BN ID: 2940170917563
Publisher: Simon & Schuster
Publication date: 09/30/2014
Edition description: Unabridged

Read an Excerpt

A Sudden Light – prologue –
Growing up in rural Connecticut, I had been told the name Riddell meant something to people in the Northwest. My paternal great-great-grandfather was someone of significance, my mother explained to me. Elijah Riddell had accumulated a tremendous fortune in the timber industry, a fortune that was later lost by those who succeeded him. My forefathers had literally changed the face of America—with axes and two-man saws and diesel donkeys to buck the fallen, with mills to pulp the corpses and scatter the ashes, they carved out a place in history for us all. And that place, I was told, was cursed.
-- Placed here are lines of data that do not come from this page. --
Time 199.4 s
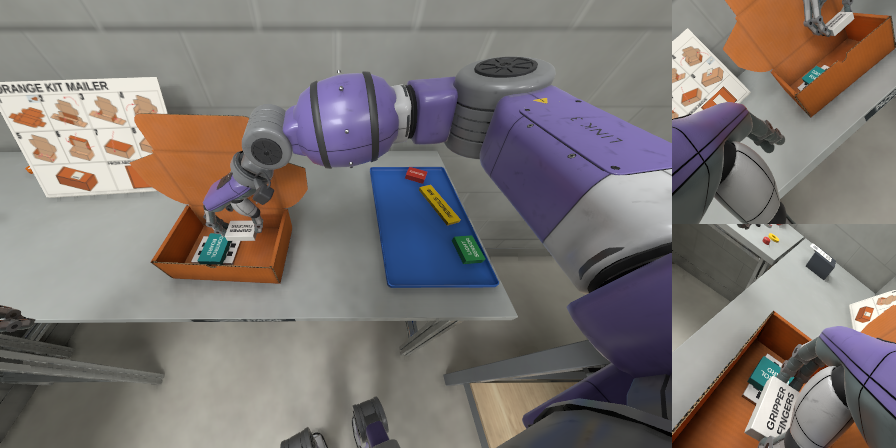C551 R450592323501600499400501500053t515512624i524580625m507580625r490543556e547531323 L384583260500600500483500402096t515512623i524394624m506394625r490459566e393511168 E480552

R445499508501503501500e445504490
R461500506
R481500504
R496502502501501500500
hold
My mother, who was born of English peasant stock on the peninsula of Cornwall, made something of herself by following her passion for the written word, eventually writing the dissertation that would earn her a Ph.D. in comparative literature from Harvard University and becoming the first in her family to receive an advanced degree. Though she never did anything of note with her brilliance, she did carry it around with her like a seed bag, sprinkling handfuls of it on what she deemed fertile soil. She spent much time quoting literature to me when I was young, thus sparking my own avid reading habits. So the theme of the Ancient Mariner and his story, as told by the poet and philosopher Samuel Taylor Coleridge—and how the Mariner’s story was emblematic of my family’s history—was something I had heard often before my fourteenth birthday.

The curse. When one destroys something of beauty and nature—as did the Mariner, who shot the kindly albatross that led his ship out of the perilous Antarctic seas—one will be punished. Cursed. My mother told me this; my father nodded when she did. Punishment will rain down upon the offender and the family of the offender, I was told, until the debt is settled.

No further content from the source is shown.